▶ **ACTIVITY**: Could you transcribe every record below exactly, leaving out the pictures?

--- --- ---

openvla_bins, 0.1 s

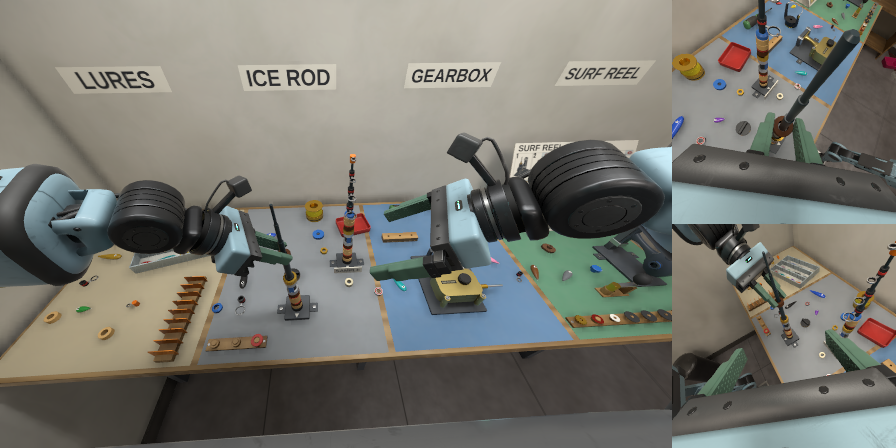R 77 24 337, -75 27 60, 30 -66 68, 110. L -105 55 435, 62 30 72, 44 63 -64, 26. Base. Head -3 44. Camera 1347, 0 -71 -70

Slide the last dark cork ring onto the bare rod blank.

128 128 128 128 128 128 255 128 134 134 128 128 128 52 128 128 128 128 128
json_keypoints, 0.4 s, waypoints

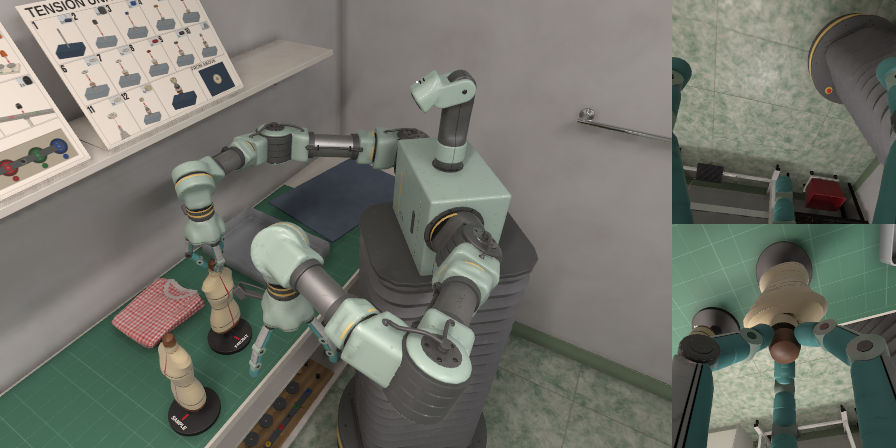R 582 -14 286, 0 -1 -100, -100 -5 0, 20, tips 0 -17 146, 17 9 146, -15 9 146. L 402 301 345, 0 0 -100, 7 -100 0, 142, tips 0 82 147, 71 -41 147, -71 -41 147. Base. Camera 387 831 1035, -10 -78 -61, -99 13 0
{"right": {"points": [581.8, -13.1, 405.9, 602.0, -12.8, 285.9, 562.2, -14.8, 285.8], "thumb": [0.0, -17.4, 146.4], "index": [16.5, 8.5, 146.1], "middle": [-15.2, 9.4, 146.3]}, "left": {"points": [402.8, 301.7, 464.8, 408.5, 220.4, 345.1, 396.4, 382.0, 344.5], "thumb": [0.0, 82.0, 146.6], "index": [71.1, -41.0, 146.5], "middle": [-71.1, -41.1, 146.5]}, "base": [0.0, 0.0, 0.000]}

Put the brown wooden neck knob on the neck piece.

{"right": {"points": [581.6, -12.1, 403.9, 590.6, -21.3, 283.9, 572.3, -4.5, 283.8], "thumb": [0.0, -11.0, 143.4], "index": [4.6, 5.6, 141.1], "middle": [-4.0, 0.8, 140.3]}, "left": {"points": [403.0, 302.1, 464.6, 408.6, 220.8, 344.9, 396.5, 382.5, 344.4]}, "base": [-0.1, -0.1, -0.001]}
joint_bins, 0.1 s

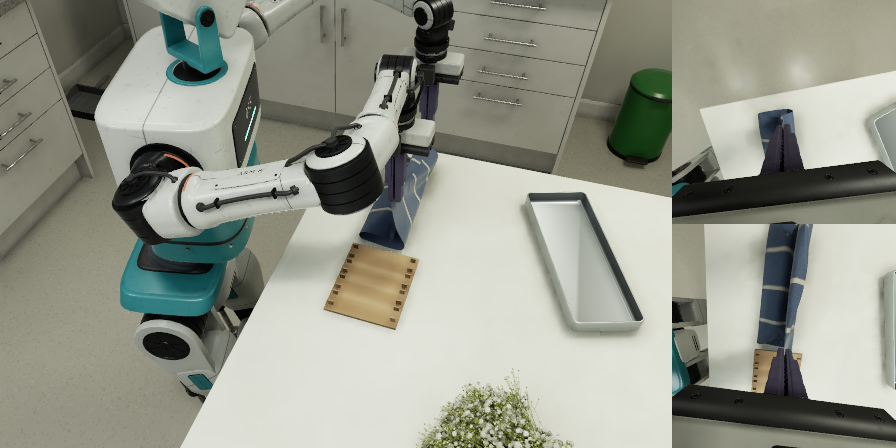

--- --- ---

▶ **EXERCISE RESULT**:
openvla_bins, 0.1 s

R 77 24 337, -75 27 60, 30 -66 68, 110. L -105 55 435, 62 30 72, 44 63 -64, 26. Base. Head -3 44. Camera 1347, 0 -71 -70

Slide the last dark cork ring onto the bare rod blank.

128 128 128 128 128 128 255 128 134 134 128 128 128 52 128 128 128 128 128
json_keypoints, 0.4 s, waypoints

R 582 -14 286, 0 -1 -100, -100 -5 0, 20, tips 0 -17 146, 17 9 146, -15 9 146. L 402 301 345, 0 0 -100, 7 -100 0, 142, tips 0 82 147, 71 -41 147, -71 -41 147. Base. Camera 387 831 1035, -10 -78 -61, -99 13 0
{"right": {"points": [581.8, -13.1, 405.9, 602.0, -12.8, 285.9, 562.2, -14.8, 285.8], "thumb": [0.0, -17.4, 146.4], "index": [16.5, 8.5, 146.1], "middle": [-15.2, 9.4, 146.3]}, "left": {"points": [402.8, 301.7, 464.8, 408.5, 220.4, 345.1, 396.4, 382.0, 344.5], "thumb": [0.0, 82.0, 146.6], "index": [71.1, -41.0, 146.5], "middle": [-71.1, -41.1, 146.5]}, "base": [0.0, 0.0, 0.000]}

Put the brown wooden neck knob on the neck piece.

{"right": {"points": [581.6, -12.1, 403.9, 590.6, -21.3, 283.9, 572.3, -4.5, 283.8], "thumb": [0.0, -11.0, 143.4], "index": [4.6, 5.6, 141.1], "middle": [-4.0, 0.8, 140.3]}, "left": {"points": [403.0, 302.1, 464.6, 408.6, 220.8, 344.9, 396.5, 382.5, 344.4]}, "base": [-0.1, -0.1, -0.001]}
joint_bins, 0.1 s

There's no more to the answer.